Baker's gameplay in the 2015 season surprisingly progressed so much that he beat out new free agent acquisition, Stephen Paea, for the starting left defensive end position. In the Week 4 win against the Eagles, he recorded two sacks on quarterback Sam Bradford, which was his first multi-sack game. At the end of the regular season, he recorded a new career-high of six sacks, which earned him the $280,000 bonus in his contract.
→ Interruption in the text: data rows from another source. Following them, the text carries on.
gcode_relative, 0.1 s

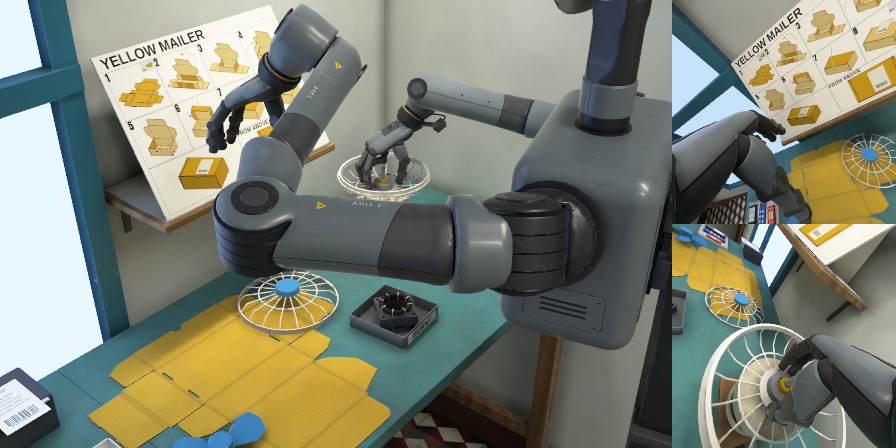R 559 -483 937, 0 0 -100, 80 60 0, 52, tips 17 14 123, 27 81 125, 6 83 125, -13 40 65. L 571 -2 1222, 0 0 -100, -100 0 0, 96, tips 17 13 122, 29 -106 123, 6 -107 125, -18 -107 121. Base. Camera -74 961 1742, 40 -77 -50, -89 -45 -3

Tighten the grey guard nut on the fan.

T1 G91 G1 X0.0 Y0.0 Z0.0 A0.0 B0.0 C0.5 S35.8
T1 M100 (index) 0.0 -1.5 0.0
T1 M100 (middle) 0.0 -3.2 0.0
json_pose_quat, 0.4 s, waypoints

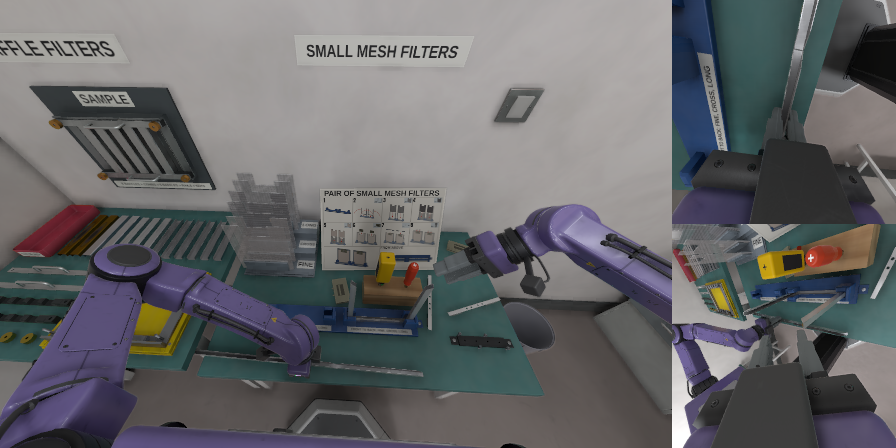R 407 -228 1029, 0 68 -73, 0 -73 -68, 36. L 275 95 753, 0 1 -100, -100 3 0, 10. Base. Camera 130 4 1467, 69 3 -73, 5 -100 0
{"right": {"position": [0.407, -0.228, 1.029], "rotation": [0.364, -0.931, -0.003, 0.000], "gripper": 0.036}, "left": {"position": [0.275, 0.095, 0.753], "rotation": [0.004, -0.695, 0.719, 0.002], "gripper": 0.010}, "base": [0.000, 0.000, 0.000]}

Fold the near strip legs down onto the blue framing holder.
===Tampa Bay Buccaneers===
On March 9, 2017, Baker signed a three-year contract with the Tampa Bay Buccaneers. His contract was worth $15.75 million with $9 million guaranteed. In his lone season with the Buccaneers, Baker recorded 33 tackles and 0.5 sacks. On February 20, 2018, he was released by the Buccaneers after one season.

===Cincinnati Bengals===
On March 7, 2018, Baker signed a one-year contract with the Cincinnati Bengals. He was released on August 24, 2018.

==NFL career statistics==

Legend
| Bold | Career high |

===Regular season===

Year: Team; Games; Tackles; Interceptions; Fumbles
GP: GS; Cmb; Solo; Ast; Sck; TFL; Int; Yds; TD; Lng; PD; FF; FR; Yds; TD
2009: DEN; 1; 0; 0; 0; 0; 0.0; 0; 0; 0; 0; 0; 0; 0; 0; 0; 0
2010: MIA; 1; 0; 0; 0; 0; 0.0; 0; 0; 0; 0; 0; 0; 0; 0; 0; 0
2012: WAS; 14; 0; 15; 8; 7; 0.0; 0; 0; 0; 0; 0; 1; 0; 0; 0; 0
2013: WAS; 15; 3; 27; 16; 11; 1.0; 5; 0; 0; 0; 0; 1; 0; 0; 0; 0
2014: WAS; 15; 12; 39; 24; 15; 1.0; 4; 0; 0; 0; 0; 0; 0; 0; 0; 0
2015: WAS; 16; 10; 53; 26; 27; 6.0; 10; 0; 0; 0; 0; 1; 3; 2; 0; 0
2016: WAS; 16; 16; 47; 29; 18; 3.5; 7; 0; 0; 0; 0; 2; 2; 0; 0; 0
2017: TAM; 15; 14; 33; 24; 9; 0.5; 2; 0; 0; 0; 0; 2; 0; 0; 0; 0
Career: 93; 55; 214; 127; 87; 12.0; 28; 0; 0; 0; 0; 7; 5; 2; 0; 0

===Playoffs===

Year: Team; Games; Tackles; Interceptions; Fumbles
GP: GS; Cmb; Solo; Ast; Sck; TFL; Int; Yds; TD; Lng; PD; FF; FR; Yds; TD
2012: WAS; 1; 0; 1; 0; 1; 0.0; 0; 0; 0; 0; 0; 0; 0; 0; 0; 0
2015: WAS; 1; 1; 2; 2; 0; 0.0; 0; 0; 0; 0; 0; 0; 0; 0; 0; 0
Career: 2; 1; 3; 2; 1; 0.0; 0; 0; 0; 0; 0; 0; 0; 0; 0; 0

==Personal life==
Baker has been childhood friends with nose tackle Terrance Knighton and Damik Scafe since high school, where the three of them were teammates. Knighton was Baker's best man in his wedding to ESPN talent producer, Jamila Phillips, on March 14, 2015.

On January 7, 2016, Baker's first child, Aria, was born.

He suffered a stroke in January 2023, but survived.

===Legal issues===
While attending Penn State, Baker was sentenced to two years of probation after pleading guilty two cases of assault on May 16, 2008.